One last thing — he said something about routing of payments to be an issue. The topology of the LN is going to be similar to the internet we have today. Since routing packets across the internet is not a problem, I don’t see why routing payments would be a problem, either.

What’s interesting about Jonald Fyookball’s article is that he makes a bizarre assumption: The centralization of a layer 2 solution threaten’s Bitcoin’s property of censorship-resistance. It’s bizarre because (a) it’s extremely unlikely that supernodes in different jurisdictions would censor in a coordinated manner; (b) LN supernodes could be run over TOR, and they’ll probably be as hard to take down as darknet markets, which historically have required unusual resources by governments to deanonymize per darknet side (not a bad business model for darknets who are already sitting lots of dirty bitcoins); (c) that censorship would be so severe that a large percentage of participants would find the lightning network completely unusable and would be forced to have all transactions on chain; (d) most important, censorship-resistance would be totally unaffected because anyone could just transact on-chain if necessary.

His article comes off to me as disingenuous. He makes a major assumption with brief justification of “censorship-resistance”. Upon inspection, his justification does not make any sense. Off-chain technologies can not negatively affect censorship-resistance because users do not need to use them in the first place. Then he uses almost the entirety of the article to go over the mathematics in detail of something that is intuitively obvious: opening up a payment channel with every person is burdensome. Mathematical proofs are dense and generally not fun reads. Most people are going to skim over his mathematics, see the fancy equations and dense arguments and think that there is some legitimacy in his conclusion because look at all the math.

Seriously.
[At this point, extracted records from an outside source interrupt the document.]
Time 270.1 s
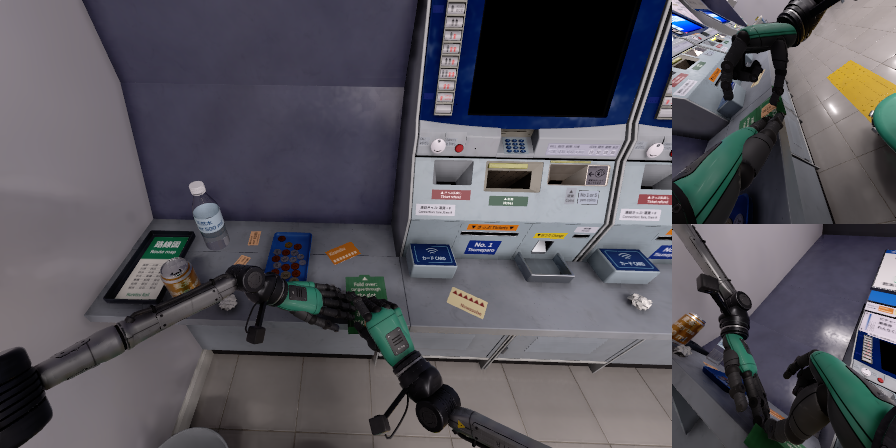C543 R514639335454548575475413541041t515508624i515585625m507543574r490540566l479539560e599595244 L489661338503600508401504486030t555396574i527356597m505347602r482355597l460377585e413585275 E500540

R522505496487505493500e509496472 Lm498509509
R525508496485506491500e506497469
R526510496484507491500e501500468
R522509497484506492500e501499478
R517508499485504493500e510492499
He spends a brief moment dismissing the actual architecture of the Lightning Network in one breath because “censorship-resistance.” Then he spends the stark majority of the article with an easy strawman (LN as completely decentralized) and rigorously tears it apart full of unnecessary equations and mathematics that serve largely to make his analysis look more rigorous.

It gets stranger. Remember how he spent almost the entire article rigorously refuting that completely decentralized Lightning Network? Well it turns out that everyone, including supporters of the lightning network, already agree that a completely decentralized lightning network is not an appropriate scaling solution. To someone knowledgable about the LN, what they would need is a rigorous argument that a partially centralized LN cannot work. He did not provide that argument. Instead he brushed over the real topic worth exploring and focused entirely on a strawman. His article is not really going to convince anyone technical that Lightning Networks are bound to fail and they are going to wonder why he wasted his time with an unnecessary mathematical argument. However, to someone non-technical, his article looks pretty authoritative. Everything he says is true, accurate, and knowledgable (except that one super impactful assumption he glosses over really quickly) and justified with mathematics (wow!).

Last thing to mention: Jonald Fyookball is the sole developer for Electron Cash, the fork of Electrum (a lightweight Bitcoin wallet) that is made for Bitcoin Cash. Fyookball is arguing about the one big thing that differentiates Bitcoin and Bitcoin Cash: their scaling solutions. Bitcoin will scale with off-chain transactions (Lighting Network) and Bitcoin Cash will scale with bigger block sizes. Now that Bitcoin Cash has forked from Bitcoin, I am unsure why Fyookball cares about Bitcoin. If Bitcoin’s scaling solution is bound to fail, then surely people will naturally gravitate to the better engineered coin when the time comes, which will be soon. Instead, it looks like Fyookball is trying to disseminate misinformation about the lightning network to attract people who aren’t technical and don’t know any better to his preferred coin, a competing minority fork, Bitcoin Cash.